Not sure why the third field is there if it's always 0, but OK. The first and last were obvious, and the second was easy to infer. The last record has no fields, and the three immediately before it are without a fourth field; not sure why. All three are groups, and their SIDs are:
S-1-5-112-700-4160
S-1-5-112-700-5132A485-ADEE-5842-9490-856FFFFF2D6D
S-1-5-112-700-A22CF327-25C3-DB2A-A8DF-7BE586F11FBD
This database contained no binary blobs, so the dump file is plain ASCII text (the strings were originally Unicode but converted to ASCII gracefully). In the interest of making it easier to analyze, I ran a quick pass over the dump with sed and produced a CSV, which is attached.

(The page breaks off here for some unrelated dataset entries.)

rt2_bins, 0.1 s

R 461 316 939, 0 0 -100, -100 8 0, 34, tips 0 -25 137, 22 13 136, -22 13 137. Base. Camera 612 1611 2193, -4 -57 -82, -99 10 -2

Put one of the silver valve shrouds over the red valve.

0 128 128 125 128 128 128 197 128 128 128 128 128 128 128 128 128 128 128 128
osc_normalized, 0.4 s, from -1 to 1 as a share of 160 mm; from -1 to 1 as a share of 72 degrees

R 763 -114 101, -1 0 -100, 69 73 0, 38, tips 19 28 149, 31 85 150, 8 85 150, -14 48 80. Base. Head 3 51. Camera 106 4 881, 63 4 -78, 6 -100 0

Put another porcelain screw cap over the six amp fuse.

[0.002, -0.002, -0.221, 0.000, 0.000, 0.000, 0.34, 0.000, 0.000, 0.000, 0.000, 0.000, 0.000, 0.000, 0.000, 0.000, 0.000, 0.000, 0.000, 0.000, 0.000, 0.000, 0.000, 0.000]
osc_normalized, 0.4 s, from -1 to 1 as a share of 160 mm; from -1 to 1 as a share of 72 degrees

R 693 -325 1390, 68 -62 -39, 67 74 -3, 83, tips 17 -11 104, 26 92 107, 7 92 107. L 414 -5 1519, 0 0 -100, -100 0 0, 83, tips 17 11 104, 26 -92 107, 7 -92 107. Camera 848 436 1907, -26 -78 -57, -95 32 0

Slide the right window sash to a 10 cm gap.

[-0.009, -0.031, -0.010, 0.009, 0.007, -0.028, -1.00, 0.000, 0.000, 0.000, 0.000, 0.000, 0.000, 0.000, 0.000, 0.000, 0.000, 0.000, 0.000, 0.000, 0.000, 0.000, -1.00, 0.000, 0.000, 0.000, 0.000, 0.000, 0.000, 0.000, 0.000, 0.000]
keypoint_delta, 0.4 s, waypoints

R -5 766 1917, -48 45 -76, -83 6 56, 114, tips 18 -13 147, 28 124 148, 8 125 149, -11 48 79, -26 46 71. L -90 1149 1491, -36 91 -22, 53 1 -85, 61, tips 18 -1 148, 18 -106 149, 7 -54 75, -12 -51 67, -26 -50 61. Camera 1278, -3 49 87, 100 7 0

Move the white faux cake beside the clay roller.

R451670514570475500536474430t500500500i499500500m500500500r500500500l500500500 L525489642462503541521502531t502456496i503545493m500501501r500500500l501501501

Then, there's the GroupMemberships database. I think this one is probably less important for our concerns, but I wanted to take a look anyhow. It's the simplest so far, though that's not necessarily good. Each record has two fields, and both are just 32-bit ints.
0) Ranges from 0x30000006 to 0x3F0004A6, though the the third through fifth hex digits are always 0. Includes duplicates.
1) Ranges from 0x31000008 to 0x3100007A, then from 0x32000380 to 0x3200038C. Includes duplicates.
The mappings appear to be many-to-many (each account in multiple groups, each group holding multiple accounts) as expected. I'm guessing the first column is accounts and groups, and the second is the groups that the account or group belongs to. Given that some values appear in both columns (through in different records), I'm guessing nesting of groups is allowed.
I dumped and CSV-d this database, and it is attached as well. Ideas as to what's up with it are welcome too.